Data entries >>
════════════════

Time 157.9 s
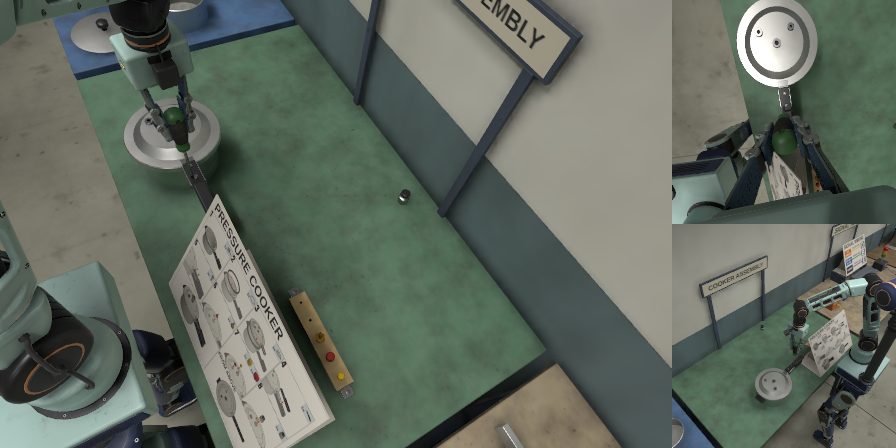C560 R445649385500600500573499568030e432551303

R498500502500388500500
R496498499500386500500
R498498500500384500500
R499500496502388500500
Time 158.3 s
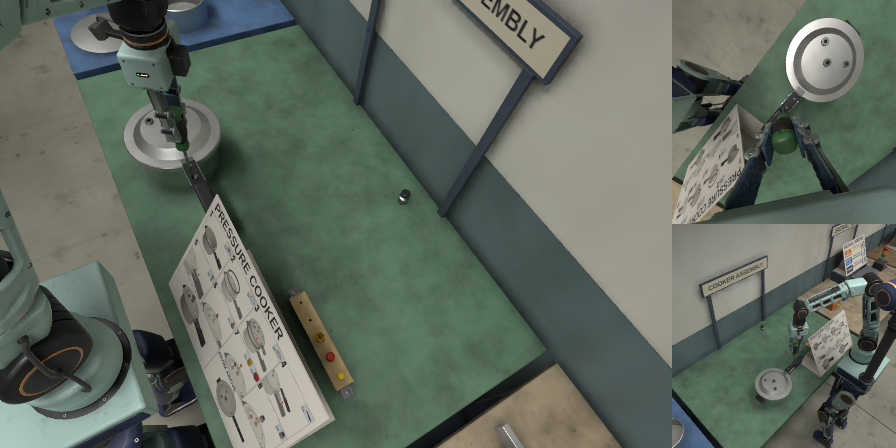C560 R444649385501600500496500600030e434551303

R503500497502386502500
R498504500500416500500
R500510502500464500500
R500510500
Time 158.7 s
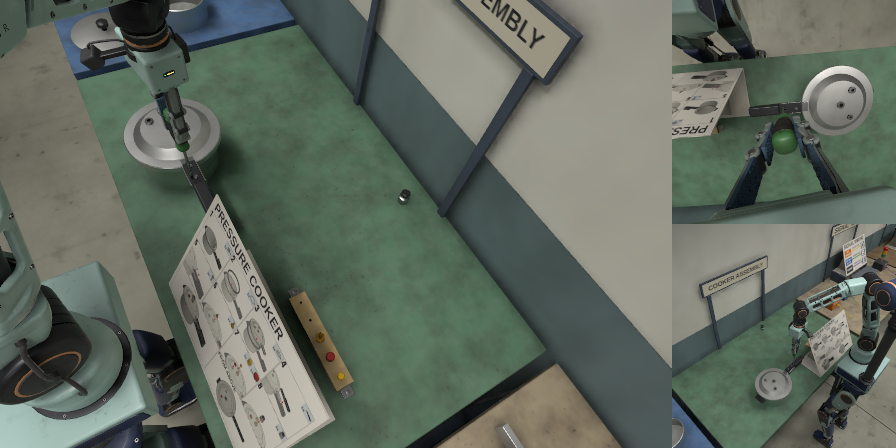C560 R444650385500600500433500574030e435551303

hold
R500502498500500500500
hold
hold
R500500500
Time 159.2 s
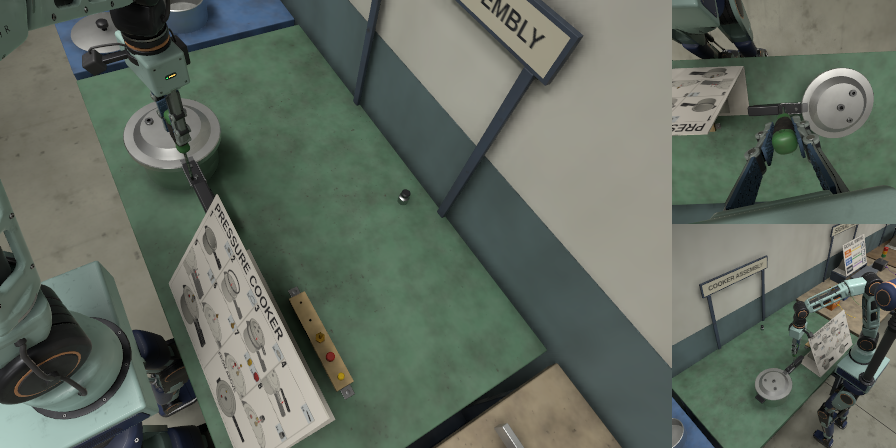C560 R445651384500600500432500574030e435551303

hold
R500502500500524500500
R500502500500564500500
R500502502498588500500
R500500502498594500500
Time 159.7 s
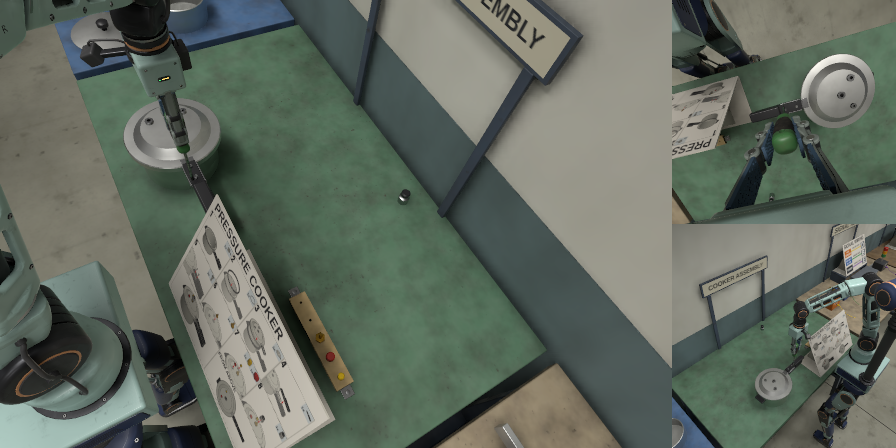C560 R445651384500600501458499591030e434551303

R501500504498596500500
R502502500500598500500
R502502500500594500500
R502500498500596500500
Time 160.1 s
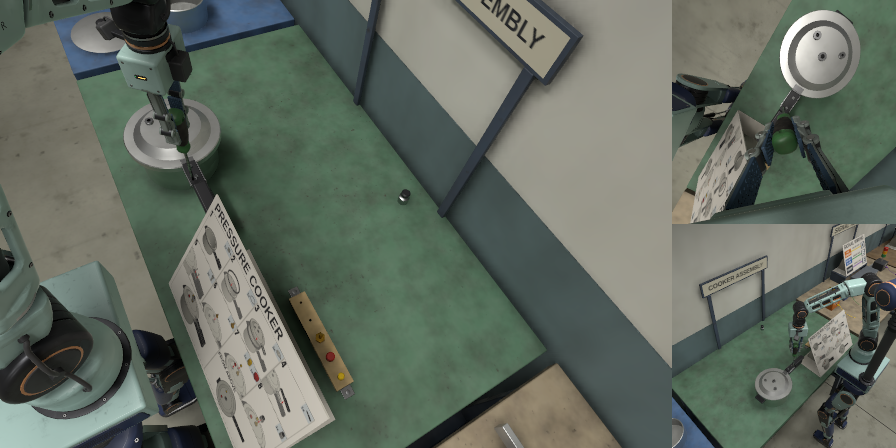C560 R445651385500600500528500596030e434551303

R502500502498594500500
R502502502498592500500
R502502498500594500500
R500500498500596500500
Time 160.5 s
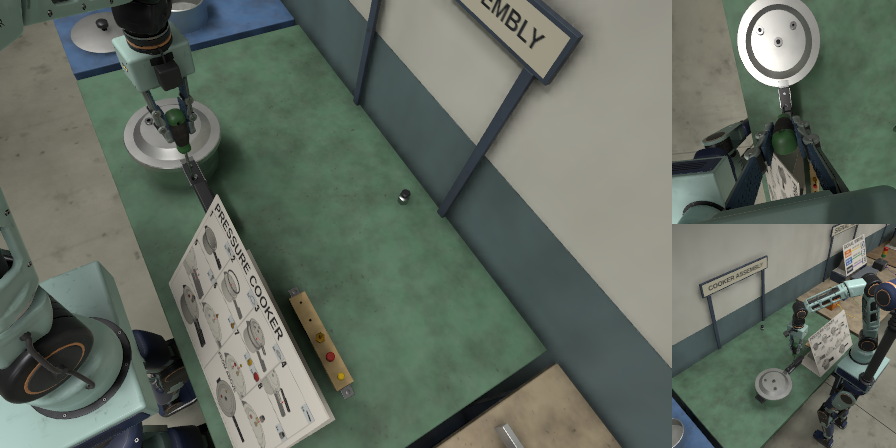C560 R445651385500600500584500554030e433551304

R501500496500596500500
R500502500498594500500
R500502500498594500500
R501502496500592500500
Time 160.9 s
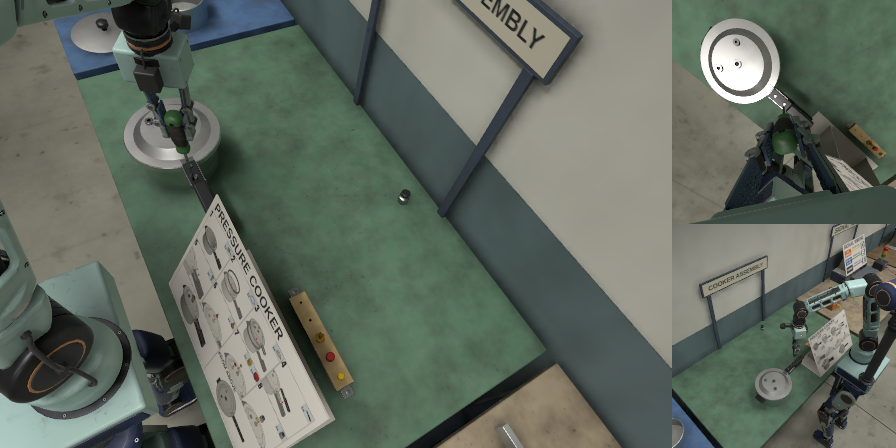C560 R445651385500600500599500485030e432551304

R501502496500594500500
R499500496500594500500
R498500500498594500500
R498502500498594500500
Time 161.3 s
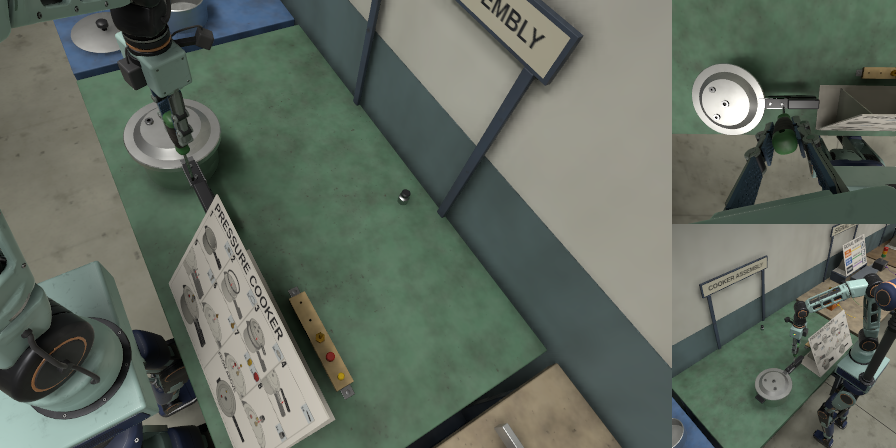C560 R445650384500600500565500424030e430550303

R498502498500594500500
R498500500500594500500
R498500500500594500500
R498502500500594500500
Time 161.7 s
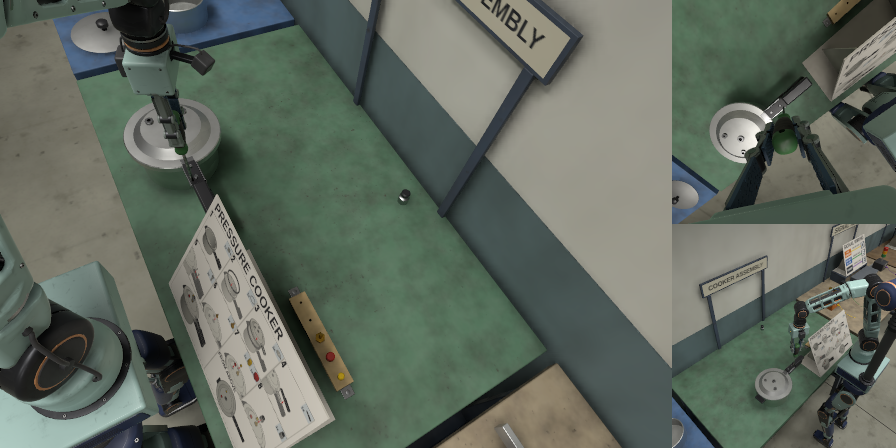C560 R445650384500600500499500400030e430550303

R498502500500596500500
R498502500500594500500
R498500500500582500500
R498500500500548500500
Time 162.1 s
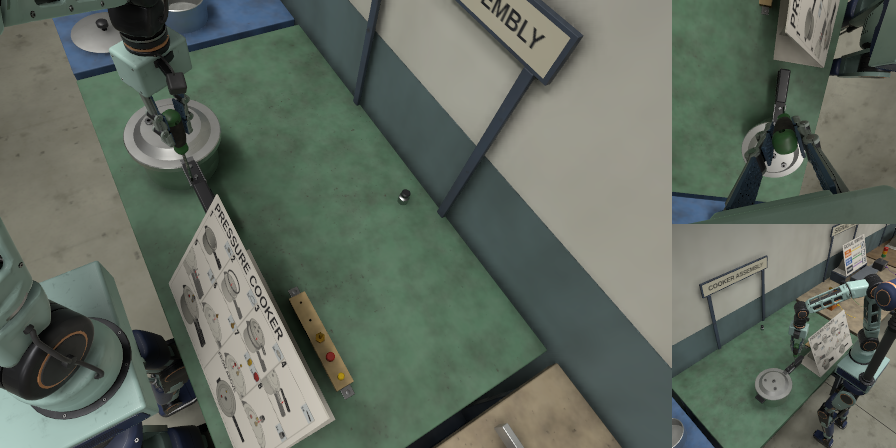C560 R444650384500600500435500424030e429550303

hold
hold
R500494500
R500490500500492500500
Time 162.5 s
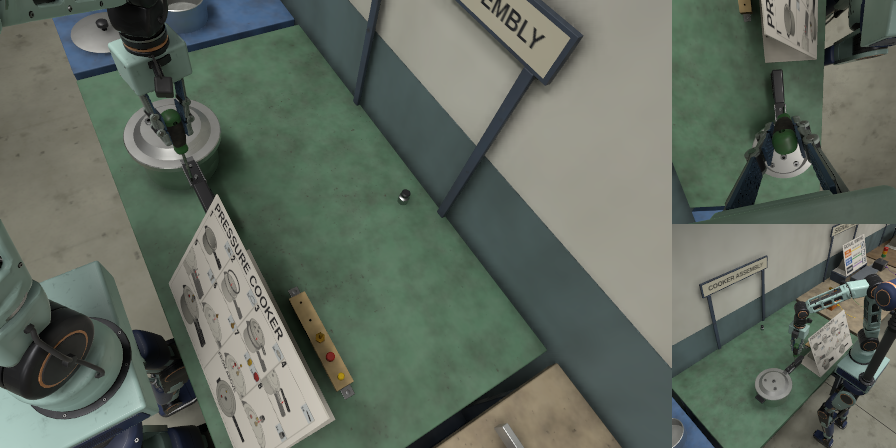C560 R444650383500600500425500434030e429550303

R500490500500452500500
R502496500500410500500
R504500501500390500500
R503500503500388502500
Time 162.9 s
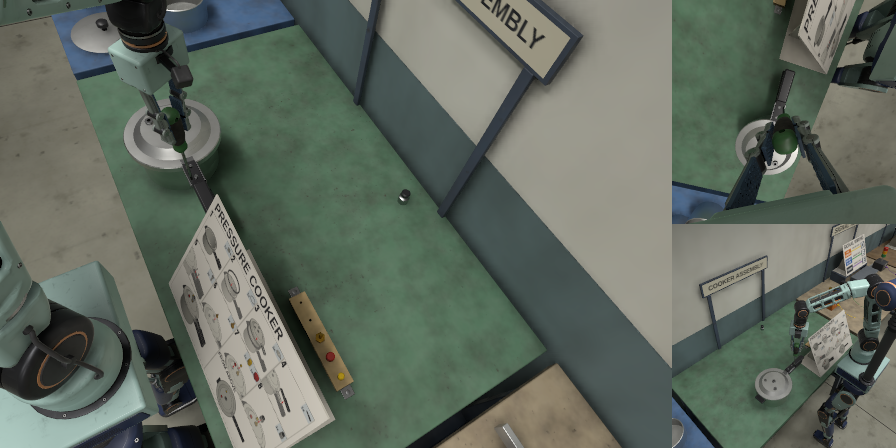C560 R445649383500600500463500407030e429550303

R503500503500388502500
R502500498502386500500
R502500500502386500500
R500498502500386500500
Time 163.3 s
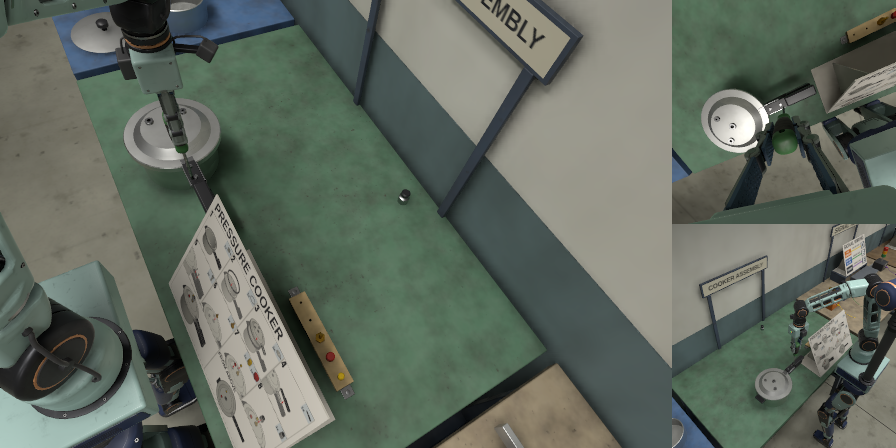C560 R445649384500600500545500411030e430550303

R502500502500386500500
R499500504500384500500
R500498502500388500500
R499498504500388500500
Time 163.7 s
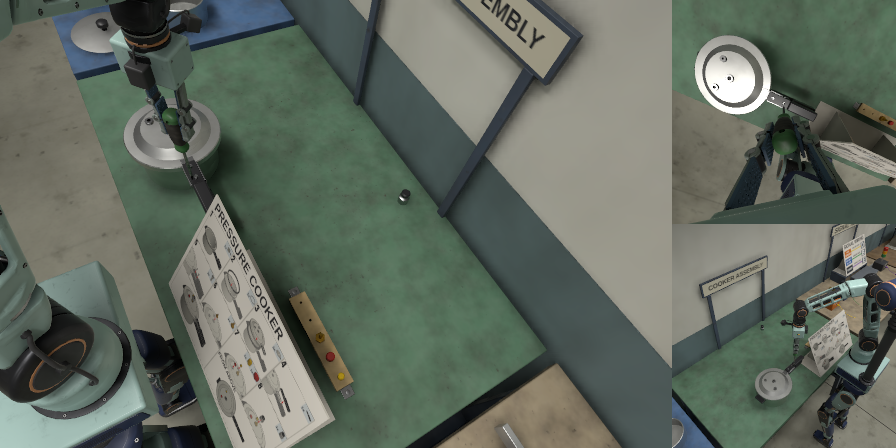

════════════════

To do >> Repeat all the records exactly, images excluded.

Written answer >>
Time 157.9 s
C560 R445649385500600500573499568030e432551303

R498500502500388500500
R496498499500386500500
R498498500500384500500
R499500496502388500500
Time 158.3 s
C560 R444649385501600500496500600030e434551303

R503500497502386502500
R498504500500416500500
R500510502500464500500
R500510500
Time 158.7 s
C560 R444650385500600500433500574030e435551303

hold
R500502498500500500500
hold
hold
R500500500
Time 159.2 s
C560 R445651384500600500432500574030e435551303

hold
R500502500500524500500
R500502500500564500500
R500502502498588500500
R500500502498594500500
Time 159.7 s
C560 R445651384500600501458499591030e434551303

R501500504498596500500
R502502500500598500500
R502502500500594500500
R502500498500596500500
Time 160.1 s
C560 R445651385500600500528500596030e434551303

R502500502498594500500
R502502502498592500500
R502502498500594500500
R500500498500596500500
Time 160.5 s
C560 R445651385500600500584500554030e433551304

R501500496500596500500
R500502500498594500500
R500502500498594500500
R501502496500592500500
Time 160.9 s
C560 R445651385500600500599500485030e432551304

R501502496500594500500
R499500496500594500500
R498500500498594500500
R498502500498594500500
Time 161.3 s
C560 R445650384500600500565500424030e430550303

R498502498500594500500
R498500500500594500500
R498500500500594500500
R498502500500594500500
Time 161.7 s
C560 R445650384500600500499500400030e430550303

R498502500500596500500
R498502500500594500500
R498500500500582500500
R498500500500548500500
Time 162.1 s
C560 R444650384500600500435500424030e429550303

hold
hold
R500494500
R500490500500492500500
Time 162.5 s
C560 R444650383500600500425500434030e429550303

R500490500500452500500
R502496500500410500500
R504500501500390500500
R503500503500388502500
Time 162.9 s
C560 R445649383500600500463500407030e429550303

R503500503500388502500
R502500498502386500500
R502500500502386500500
R500498502500386500500
Time 163.3 s
C560 R445649384500600500545500411030e430550303

R502500502500386500500
R499500504500384500500
R500498502500388500500
R499498504500388500500
Time 163.7 s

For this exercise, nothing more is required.